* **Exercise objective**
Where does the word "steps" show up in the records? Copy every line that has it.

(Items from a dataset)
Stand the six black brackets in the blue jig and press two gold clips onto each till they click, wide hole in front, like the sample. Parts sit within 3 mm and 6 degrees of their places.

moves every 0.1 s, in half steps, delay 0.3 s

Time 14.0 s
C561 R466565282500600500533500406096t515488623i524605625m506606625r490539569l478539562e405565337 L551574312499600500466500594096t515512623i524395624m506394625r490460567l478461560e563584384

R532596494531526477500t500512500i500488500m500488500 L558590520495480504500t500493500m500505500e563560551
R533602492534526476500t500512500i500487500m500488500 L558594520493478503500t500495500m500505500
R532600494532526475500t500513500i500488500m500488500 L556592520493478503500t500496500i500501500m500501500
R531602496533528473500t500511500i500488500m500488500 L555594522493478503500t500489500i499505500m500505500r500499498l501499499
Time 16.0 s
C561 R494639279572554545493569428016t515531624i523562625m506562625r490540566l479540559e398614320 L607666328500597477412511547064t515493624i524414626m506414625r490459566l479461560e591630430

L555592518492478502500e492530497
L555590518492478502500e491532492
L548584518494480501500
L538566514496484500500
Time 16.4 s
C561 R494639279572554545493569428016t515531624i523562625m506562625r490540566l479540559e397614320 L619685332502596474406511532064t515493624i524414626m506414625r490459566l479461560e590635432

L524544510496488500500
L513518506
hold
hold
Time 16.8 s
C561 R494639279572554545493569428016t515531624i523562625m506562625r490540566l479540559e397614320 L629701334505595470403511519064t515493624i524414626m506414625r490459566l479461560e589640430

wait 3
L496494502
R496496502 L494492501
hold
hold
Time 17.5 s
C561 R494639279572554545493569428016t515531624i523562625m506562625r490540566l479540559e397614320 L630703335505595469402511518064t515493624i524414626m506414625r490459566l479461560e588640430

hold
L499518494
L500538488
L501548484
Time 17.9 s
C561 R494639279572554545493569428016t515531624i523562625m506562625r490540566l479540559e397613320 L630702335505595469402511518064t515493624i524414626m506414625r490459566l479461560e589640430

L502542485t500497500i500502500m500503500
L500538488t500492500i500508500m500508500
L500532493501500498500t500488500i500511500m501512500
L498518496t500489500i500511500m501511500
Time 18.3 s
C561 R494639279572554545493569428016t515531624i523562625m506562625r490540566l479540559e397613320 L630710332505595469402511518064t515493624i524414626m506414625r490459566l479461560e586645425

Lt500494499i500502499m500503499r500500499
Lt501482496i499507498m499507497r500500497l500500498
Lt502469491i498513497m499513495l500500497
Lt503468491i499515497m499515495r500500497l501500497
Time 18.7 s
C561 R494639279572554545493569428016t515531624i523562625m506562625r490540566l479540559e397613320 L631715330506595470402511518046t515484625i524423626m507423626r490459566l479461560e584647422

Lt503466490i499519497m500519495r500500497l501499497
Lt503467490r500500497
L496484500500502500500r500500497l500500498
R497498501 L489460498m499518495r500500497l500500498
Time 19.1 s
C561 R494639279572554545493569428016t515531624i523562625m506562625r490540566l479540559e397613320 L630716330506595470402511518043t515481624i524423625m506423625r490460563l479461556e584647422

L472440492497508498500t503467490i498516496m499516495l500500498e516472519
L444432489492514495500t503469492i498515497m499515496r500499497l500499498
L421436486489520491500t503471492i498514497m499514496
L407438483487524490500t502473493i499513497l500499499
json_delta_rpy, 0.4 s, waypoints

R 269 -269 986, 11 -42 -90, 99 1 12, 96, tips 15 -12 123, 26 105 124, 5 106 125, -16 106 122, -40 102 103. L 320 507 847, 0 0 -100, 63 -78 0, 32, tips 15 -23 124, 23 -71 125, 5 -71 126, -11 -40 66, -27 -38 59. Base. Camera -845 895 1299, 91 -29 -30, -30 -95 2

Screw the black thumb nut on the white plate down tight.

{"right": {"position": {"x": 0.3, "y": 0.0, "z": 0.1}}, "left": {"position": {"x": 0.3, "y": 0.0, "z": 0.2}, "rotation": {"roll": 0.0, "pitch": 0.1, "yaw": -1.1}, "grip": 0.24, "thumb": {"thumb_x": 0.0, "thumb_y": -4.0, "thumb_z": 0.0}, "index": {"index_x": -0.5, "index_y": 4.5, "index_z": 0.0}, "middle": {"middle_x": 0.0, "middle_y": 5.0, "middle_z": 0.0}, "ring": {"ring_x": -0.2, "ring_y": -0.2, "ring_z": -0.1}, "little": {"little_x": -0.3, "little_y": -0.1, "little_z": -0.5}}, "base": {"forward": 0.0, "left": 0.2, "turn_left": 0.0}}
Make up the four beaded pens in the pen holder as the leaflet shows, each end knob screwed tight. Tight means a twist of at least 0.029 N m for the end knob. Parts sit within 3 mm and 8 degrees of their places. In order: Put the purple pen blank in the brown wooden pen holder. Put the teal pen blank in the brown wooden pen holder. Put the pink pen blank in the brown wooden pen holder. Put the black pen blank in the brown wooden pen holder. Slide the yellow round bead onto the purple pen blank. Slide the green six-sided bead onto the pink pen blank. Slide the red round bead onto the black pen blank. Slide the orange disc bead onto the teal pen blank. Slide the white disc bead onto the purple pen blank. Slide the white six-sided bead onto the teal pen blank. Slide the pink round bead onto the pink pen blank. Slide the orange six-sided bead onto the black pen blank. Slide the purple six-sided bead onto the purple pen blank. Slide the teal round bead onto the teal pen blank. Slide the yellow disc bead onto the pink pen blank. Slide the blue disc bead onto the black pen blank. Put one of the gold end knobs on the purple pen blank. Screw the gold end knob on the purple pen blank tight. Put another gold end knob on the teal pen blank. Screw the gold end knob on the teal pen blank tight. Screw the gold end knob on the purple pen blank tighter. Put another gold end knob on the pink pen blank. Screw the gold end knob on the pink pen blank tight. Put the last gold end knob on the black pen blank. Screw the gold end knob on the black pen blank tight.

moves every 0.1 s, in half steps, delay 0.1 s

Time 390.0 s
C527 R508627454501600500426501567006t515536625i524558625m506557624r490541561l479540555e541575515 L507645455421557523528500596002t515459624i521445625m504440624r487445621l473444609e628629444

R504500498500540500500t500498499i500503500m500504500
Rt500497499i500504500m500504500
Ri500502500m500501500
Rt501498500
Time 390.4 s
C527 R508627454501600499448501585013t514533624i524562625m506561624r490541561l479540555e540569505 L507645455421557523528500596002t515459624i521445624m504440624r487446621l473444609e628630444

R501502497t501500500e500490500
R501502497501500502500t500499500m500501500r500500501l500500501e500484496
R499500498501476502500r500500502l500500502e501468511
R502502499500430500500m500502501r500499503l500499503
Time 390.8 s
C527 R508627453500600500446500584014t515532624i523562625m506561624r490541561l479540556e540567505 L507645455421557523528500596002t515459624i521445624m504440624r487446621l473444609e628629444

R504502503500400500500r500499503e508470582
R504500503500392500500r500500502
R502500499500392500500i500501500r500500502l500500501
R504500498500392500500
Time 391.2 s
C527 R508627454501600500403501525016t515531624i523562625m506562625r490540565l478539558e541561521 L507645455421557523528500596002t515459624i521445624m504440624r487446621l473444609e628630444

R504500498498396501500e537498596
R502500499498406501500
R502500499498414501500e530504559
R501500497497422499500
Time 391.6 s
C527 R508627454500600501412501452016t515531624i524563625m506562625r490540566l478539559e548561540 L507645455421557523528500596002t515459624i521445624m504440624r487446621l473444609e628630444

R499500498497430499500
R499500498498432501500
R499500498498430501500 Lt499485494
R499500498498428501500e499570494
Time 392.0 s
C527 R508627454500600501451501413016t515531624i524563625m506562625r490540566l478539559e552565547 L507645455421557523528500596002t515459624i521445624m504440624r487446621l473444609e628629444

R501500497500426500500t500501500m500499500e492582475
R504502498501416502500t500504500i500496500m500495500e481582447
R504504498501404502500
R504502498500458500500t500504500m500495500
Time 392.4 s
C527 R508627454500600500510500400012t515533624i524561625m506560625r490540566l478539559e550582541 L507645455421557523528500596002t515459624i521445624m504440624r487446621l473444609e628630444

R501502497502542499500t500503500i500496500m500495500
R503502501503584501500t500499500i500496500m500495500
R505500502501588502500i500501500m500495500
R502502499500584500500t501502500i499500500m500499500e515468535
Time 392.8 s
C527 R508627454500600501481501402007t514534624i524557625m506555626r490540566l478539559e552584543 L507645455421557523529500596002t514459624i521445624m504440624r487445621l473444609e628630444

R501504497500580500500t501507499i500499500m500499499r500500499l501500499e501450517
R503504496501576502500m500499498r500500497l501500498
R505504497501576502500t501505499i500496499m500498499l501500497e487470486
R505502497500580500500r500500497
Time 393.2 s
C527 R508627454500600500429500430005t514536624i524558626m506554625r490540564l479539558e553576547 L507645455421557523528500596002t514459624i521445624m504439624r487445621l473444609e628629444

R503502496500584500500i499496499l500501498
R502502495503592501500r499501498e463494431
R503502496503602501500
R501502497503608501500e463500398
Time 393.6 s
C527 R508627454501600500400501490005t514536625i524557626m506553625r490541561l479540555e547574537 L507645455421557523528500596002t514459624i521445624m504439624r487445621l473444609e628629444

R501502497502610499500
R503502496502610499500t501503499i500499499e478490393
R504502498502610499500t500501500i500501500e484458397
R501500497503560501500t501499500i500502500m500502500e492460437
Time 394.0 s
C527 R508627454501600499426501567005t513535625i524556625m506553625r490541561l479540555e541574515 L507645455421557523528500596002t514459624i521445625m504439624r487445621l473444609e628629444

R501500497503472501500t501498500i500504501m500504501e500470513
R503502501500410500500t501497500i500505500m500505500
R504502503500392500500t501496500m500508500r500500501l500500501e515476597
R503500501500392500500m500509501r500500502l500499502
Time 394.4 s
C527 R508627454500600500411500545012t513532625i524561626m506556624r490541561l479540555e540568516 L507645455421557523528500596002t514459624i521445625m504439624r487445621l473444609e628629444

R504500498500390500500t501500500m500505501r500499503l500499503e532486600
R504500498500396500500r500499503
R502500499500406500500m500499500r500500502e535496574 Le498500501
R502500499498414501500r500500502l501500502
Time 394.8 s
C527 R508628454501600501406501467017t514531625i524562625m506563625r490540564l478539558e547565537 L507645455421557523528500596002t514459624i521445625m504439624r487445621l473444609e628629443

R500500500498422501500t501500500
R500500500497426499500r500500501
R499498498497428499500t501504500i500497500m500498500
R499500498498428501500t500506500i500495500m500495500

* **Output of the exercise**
moves every 0.1 s, in half steps, delay 0.3 s
moves every 0.1 s, in half steps, delay 0.1 s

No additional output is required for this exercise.